2. Establish Connection: Maxthon then establishes a connection with the website’s server. This involves sending an HTTP or HTTPS request to retrieve the data.

3. Data Transmission: Once connected, data packets are transmitted over the internet. Maxthon utilises advanced protocols to ensure this process is efficient and secure.

4. Response Reception: After requesting information, Maxthon waits for a response from the server. This response typically includes HTML, CSS, JavaScript files, and images needed to render the webpage.

5. Parsing Content: Upon receiving the data, Maxthon’s rendering engine starts parsing the HTML content. It builds a Document Object Model (DOM) structure that represents all page elements.
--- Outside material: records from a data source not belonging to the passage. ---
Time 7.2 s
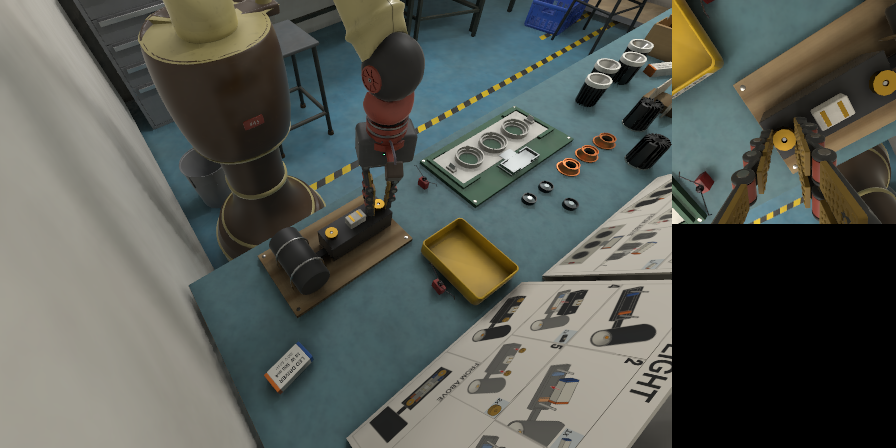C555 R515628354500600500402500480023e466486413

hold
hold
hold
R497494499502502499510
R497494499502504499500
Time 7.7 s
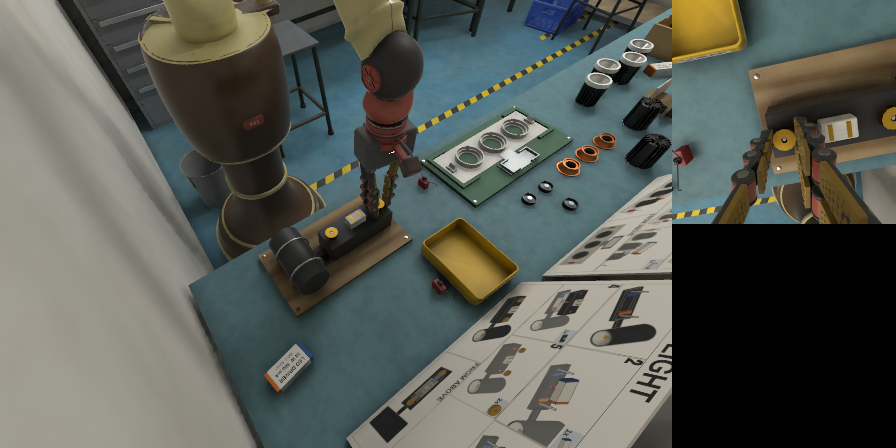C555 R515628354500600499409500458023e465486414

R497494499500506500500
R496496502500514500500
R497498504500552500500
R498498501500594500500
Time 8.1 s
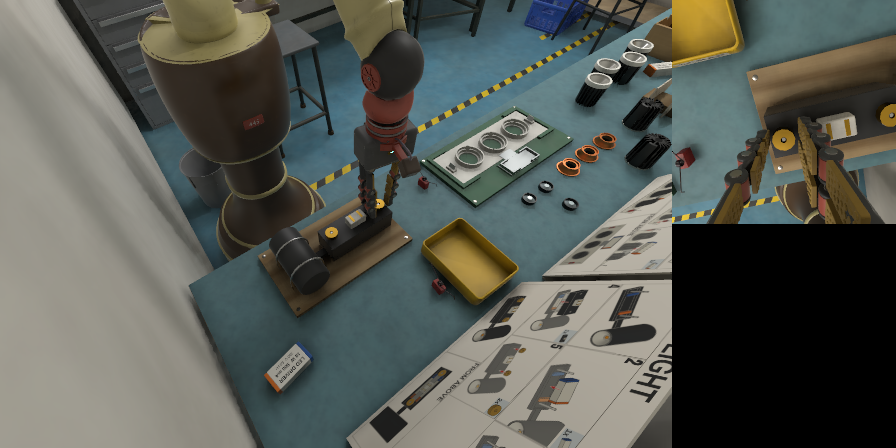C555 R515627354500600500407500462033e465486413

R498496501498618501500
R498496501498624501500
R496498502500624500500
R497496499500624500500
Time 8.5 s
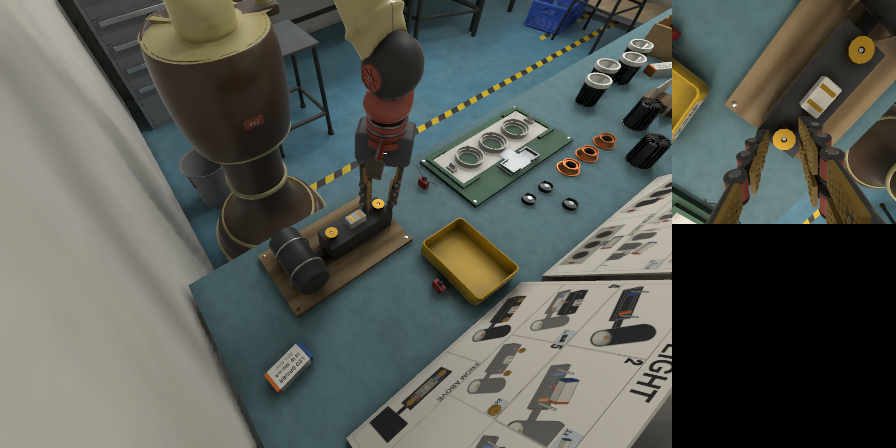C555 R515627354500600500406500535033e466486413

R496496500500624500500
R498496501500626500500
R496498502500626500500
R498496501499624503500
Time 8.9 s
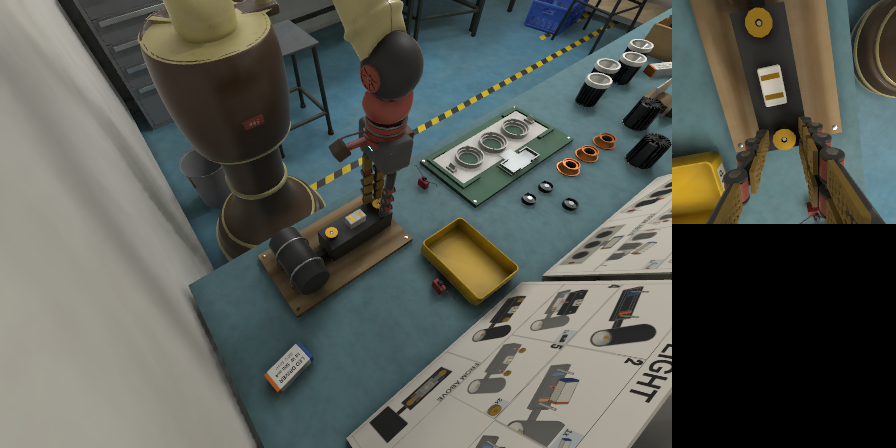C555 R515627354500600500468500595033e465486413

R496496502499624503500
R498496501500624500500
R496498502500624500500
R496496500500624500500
6. Rendering Process: Next, CSS is applied to style these elements as defined by the web developer. At the same time, JavaScript executes any client-side scripts that may modify how content appears or functions.

7. Display Output: Finally, Maxthon draws everything on your screen in real time, creating an interactive experience tailored to your actions and inputs.

8. Caching Assets: To improve future loading times, Maxthon caches specific resources locally after receiving them for quick retrieval upon subsequent visits.

9. Handling Requests Continuously: As you navigate through links or interact with dynamic elements on a page, additional requests are made seamlessly in the background to ensure a smooth user experience without interrupting ongoing tasks.